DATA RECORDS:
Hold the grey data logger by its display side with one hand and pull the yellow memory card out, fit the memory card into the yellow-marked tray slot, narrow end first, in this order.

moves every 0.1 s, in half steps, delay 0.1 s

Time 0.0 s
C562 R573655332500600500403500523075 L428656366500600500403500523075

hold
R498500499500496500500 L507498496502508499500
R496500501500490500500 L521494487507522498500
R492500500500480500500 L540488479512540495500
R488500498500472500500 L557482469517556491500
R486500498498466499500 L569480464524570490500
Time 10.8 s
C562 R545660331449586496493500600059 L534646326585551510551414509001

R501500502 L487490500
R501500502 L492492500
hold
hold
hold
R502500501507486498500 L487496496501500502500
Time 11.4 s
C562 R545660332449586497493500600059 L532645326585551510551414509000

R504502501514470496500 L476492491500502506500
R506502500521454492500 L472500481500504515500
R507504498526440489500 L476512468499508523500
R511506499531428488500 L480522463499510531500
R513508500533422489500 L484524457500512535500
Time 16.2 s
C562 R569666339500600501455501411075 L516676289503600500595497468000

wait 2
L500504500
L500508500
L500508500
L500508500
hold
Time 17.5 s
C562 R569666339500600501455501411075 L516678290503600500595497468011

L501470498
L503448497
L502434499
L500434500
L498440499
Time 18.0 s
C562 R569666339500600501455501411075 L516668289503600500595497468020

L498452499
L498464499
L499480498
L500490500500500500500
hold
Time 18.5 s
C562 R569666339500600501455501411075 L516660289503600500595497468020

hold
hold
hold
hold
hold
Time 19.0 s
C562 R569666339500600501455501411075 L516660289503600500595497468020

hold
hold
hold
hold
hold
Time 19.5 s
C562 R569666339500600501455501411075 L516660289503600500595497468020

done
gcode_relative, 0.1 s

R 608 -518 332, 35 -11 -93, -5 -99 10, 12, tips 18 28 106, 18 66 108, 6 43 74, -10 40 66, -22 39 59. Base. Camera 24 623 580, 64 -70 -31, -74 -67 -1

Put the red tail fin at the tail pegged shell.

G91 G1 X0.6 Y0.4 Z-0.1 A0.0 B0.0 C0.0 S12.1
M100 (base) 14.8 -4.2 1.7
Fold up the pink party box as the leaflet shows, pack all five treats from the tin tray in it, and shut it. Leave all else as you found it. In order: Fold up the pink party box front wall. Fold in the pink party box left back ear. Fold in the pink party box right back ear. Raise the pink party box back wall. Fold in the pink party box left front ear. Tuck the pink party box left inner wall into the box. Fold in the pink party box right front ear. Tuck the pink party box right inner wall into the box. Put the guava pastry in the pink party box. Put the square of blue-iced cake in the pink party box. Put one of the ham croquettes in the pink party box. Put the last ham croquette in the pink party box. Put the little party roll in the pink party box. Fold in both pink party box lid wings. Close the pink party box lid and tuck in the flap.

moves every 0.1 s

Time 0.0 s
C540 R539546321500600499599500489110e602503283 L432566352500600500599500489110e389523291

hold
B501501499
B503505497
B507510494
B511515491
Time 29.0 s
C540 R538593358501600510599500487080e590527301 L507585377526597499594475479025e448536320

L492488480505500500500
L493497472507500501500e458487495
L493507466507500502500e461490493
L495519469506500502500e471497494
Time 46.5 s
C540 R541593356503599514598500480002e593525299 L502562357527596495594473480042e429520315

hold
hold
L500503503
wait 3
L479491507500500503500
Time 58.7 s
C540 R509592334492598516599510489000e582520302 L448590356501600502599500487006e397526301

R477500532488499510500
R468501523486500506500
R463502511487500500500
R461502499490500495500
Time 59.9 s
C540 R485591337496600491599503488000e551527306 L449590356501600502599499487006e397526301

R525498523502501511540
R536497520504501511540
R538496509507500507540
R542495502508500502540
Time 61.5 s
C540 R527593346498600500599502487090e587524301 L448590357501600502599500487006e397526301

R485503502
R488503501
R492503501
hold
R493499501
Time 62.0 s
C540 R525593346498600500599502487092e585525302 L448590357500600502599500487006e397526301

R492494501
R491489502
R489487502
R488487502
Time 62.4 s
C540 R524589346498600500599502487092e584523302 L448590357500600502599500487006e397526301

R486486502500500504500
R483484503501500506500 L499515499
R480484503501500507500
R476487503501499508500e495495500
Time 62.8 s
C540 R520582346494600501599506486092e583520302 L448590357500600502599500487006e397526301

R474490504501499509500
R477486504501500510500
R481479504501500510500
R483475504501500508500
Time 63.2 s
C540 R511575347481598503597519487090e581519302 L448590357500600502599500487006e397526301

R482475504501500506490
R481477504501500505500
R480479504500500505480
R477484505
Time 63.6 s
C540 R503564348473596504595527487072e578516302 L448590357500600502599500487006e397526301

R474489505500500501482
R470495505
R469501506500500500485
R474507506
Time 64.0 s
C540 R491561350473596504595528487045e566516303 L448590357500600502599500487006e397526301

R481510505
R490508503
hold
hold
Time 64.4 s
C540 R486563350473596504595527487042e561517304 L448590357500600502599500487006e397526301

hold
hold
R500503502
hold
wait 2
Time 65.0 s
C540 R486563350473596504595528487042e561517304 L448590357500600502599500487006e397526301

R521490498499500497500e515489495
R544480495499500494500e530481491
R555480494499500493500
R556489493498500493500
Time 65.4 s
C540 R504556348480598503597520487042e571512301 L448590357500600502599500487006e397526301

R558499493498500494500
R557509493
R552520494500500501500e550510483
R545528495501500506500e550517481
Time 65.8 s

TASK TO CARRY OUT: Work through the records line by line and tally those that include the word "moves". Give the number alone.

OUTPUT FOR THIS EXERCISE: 2